Matt Edmondson reveals gender of second baby with wife and predicts Christmas Day arrival

Radio One presenter Matt Edmondson has revealed he and his wife are expecting their second child.

The 35-year-old, who already has a five year old daughter Ivy with his wife Bryony, has shared how the couple are expecting another girl.

Speaking on Lorraine today, 1 December, the presenter shared how the baby's arrival is "imminent" – and that the couple could be welcoming their new arrival on Christmas day.

Matt explained: "Ivy came three and a half weeks early as I was about to film The Xtra factor so I'm assuming this one is coming on Christmas day.

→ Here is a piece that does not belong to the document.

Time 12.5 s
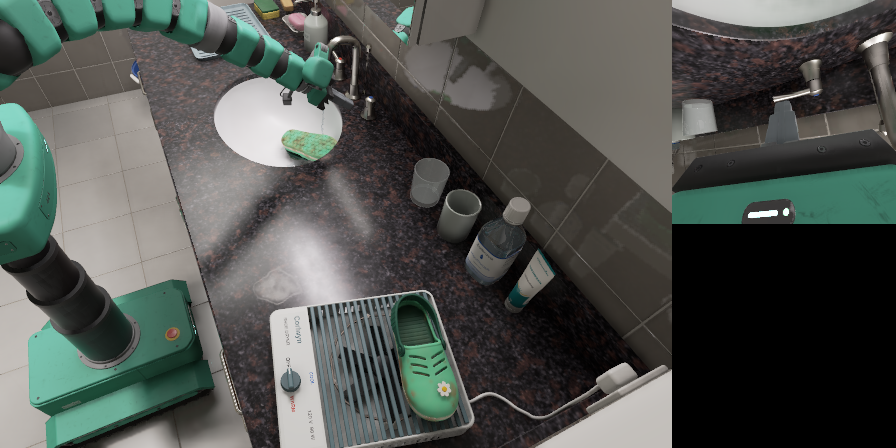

"But it could happen any time for now. It's a girl! Holly and Ivy for Christmas would be great… but we've got a negotiation going on still about names.

"I've mixed up my list for children's names and dog names and now I can't remember what was for a child and what was for a dog.

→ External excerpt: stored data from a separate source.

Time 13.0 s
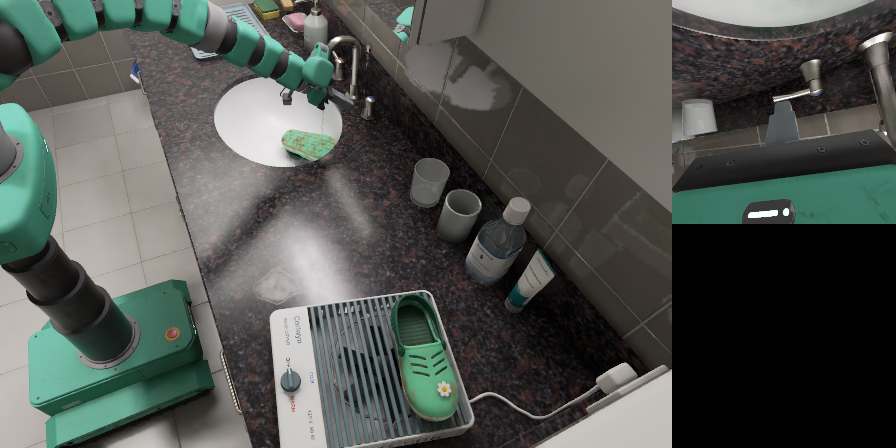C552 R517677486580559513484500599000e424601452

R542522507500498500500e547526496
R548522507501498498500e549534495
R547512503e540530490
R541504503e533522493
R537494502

"We've already got a dog but you've always got to have a list of potential names just in case."

Matt and Bryony met in their late teens and got engaged in 2012, before tying the knot the following year.

It comes after the presenter shared the details of how he was diagnosed with cyclothymia – a mood disorder that causes periods of feeling depressed followed by periods of extreme happiness.

In the honest post to his 106,000 followers, Matt admits that the coronavirus pandemic left him anxious about his mental health, so he began writing his own album to help him cope titled, Not Another Love Song.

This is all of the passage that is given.